Mª EVELIA SAN JUAN AGUADO

EL CUARTÓN

Todos los miembros de la familia lo llaman “el cuartón” –por su tamaño- y tienen relación con él. Es un camaranchón, sesquiáltero como toda la casa, un mundo singular, desligado en parte del resto y dotado de vida propia. El suelo es de tabla sin barnizar y las paredes enfoscadas de cemento. Atraviesan el techo unas robustas vigas de madera muy oscura, a gran altura. Recibe el sol de la mañana a través de una ventana baja que se abre al tejado del taller.

Allí conviven en armonía miles de objetos dispares que alguna vez acompañaron a los dueños en su diario afán y luego quedaron a la espera de una nueva oportunidad.

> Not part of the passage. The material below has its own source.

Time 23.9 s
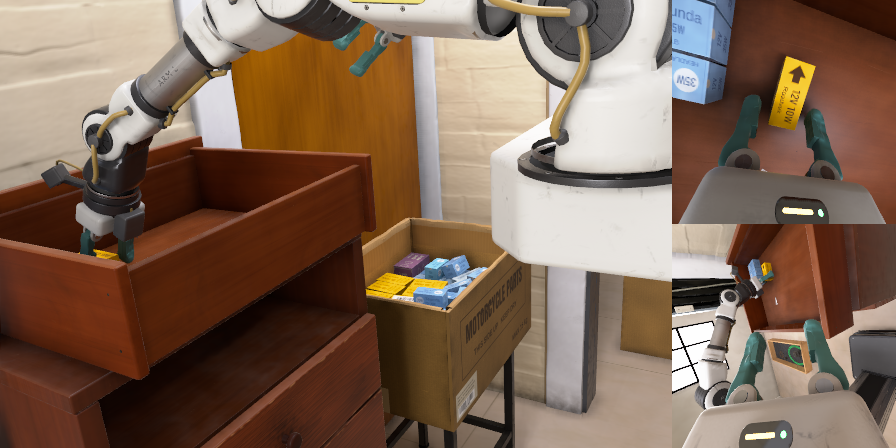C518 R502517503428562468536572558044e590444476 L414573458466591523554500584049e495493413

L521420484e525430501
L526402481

Destaca desde la entrada la cama azul de barrotes de madera, construída hace más de sesenta años por el señor Nebreda, experto en la materia, destinada ahora a conservar los colchones de lana que hace más de veinte años fueron sustituídos por otros de espuma o de muelles. A la señora Nebreda le daba pena desprenderse de ellos, después de tantos años de abrirlos todos los veranos, extenderlos al sol, varear los vellones, remendar la tela o poner una nueva, coserlos y ponerles las cintas anudadas en lazada. Toda la vida “escomulléndolos” a diario al hacer las camas, le parecía imposible que pudieran ser mejores los modernos y por eso se había resistido a cambiarlos. Hacía mucho tiempo que esta cama ya no era usada por los chiquillos cuando llegaban las fiestas del pueblo. Los invitados comían y cenaban, pero ya no se quedaban a dormir como en otro tiempo.

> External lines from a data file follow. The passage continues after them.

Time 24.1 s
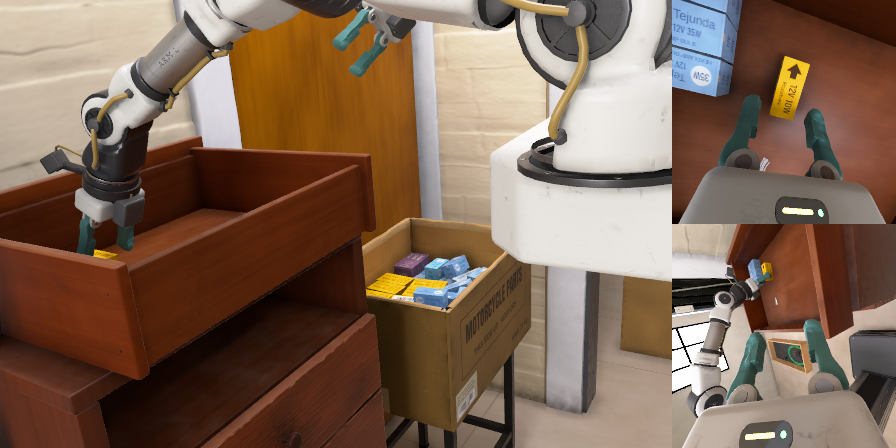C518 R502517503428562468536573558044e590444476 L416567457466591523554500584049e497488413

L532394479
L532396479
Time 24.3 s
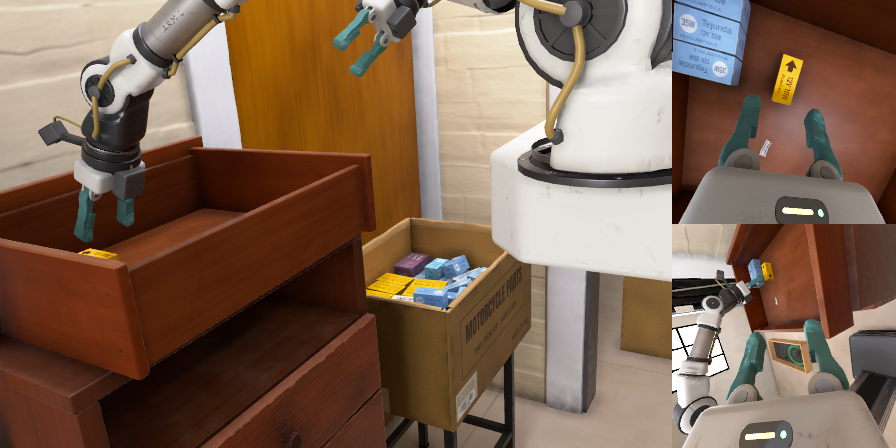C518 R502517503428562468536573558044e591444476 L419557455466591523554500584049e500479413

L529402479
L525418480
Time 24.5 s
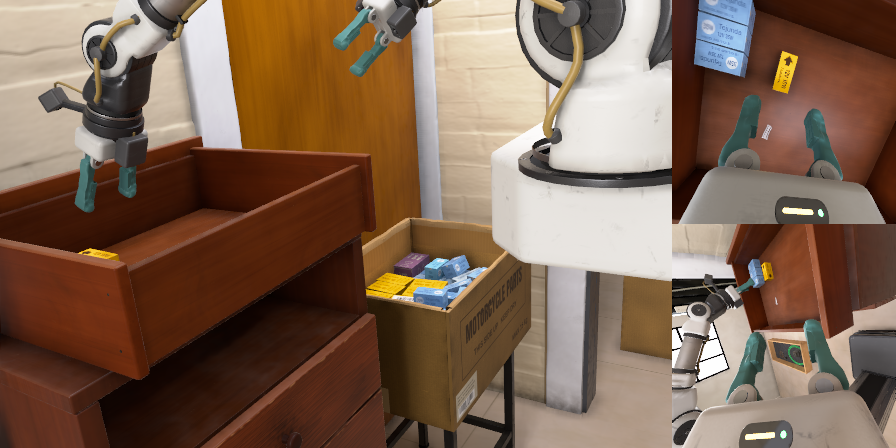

A la derecha, la gran estantería artesanal del suelo al techo es en todo semejante a las de los viejos comercios de pueblo: en ella podría encontrarse cualquier cosa. En la parte superior, cuidadosamente colocados boca abajo, dos barreños y algunas cazuelas de Pereruela, enormes, renegridas en la base y algo deslucido el brillo en su interior, pruebas fehacientes de su frecuente uso pretérito. A su lado, dos maletas de madera, hechas a mano con esmero y pintadas en un tono marrón muy oscuro, esperan pacientes un nuevo destino como mesa auxiliar en un apartamento de diseño. Más abajo, otras maletas muy envejecidas conservan libros de texto de más de cincuenta años y ropas ajadas que nadie ha tenido el valor de tirar. A media altura, colgado de un gancho de la pared, el depósito para las irrigaciones, ya sin goma, con su inmaculada porcelana, a punto para un primer uso. En el estante siguiente, en abigarrado desorden, una colección de tarros de cristal, vacíos los pequeños y ocupados con legumbres de varios años los grandes. Hay también botellas de vidrio vacías, un par de latas de pimentón que en tiempos conservaban los dulces caseros que la dueña y su hija hacían para la fiesta y por Navidad. El óxido las ha invadido, tantos años hibernando. Las conservas caseras se hacen puntualmente cada verano y ocupan una gran cantidad de tarros que conviene ir almacenando a lo largo del año. En la parte de abajo descansan unas grandes potas de porcelana roja y un enorme jarrón de cerámica cansado de servir como paragüero en la entrada de la casa. En el fondo de un anciano baúl de cerdas de jabalí, cuidadosamente protegido por su caja original, un catetómetro que el señor Nebreda conservaba orgulloso, adquirido durante su estancia en la gran ciudad. Le resultó muy útil cuando construyó los armarios y enseres para la casa y nunca quiso juntarlo con la abundante herramienta que poblaba su taller.
En el sofá cama de la izquierda descansan bolsas y bolsas repletas de ropas usadas que a los chicos les fueron quedando pequeñas y más tarde anticuadas. A veces, rescatan alguna para trabajos ocasionales de reparaciones en algún coche o de corte y almacenado de leña.
Los ganchos de las vigas del techo han ido teniendo diversas funciones: desde sujetar las cestas que contenían dulces caseros, pasando por sostener varales que en otoño se llenaban de racimos de uvas para conservarlas hasta la Navidad, guindillas y pimientos enristrados; hasta las actuales perchas con antiguas cazadoras y chubasqueros a salvo del polvo cubiertos con un anciano tendal de lino casero tejido por la señora Nebreda. Cuando el frío o el temporal arrecian, es un alivio contar con alguno de ellos para salir del paso. Una lámpara de hojalatero duerme su jubilación en uno de los ganchos del fondo.
Y a la derecha, en el suelo, al colaire de la ventana, que tiene un cristal roto, las manzanas de la huerta amarillean o se pudren, perfuman el ambiente, completan el cuadro.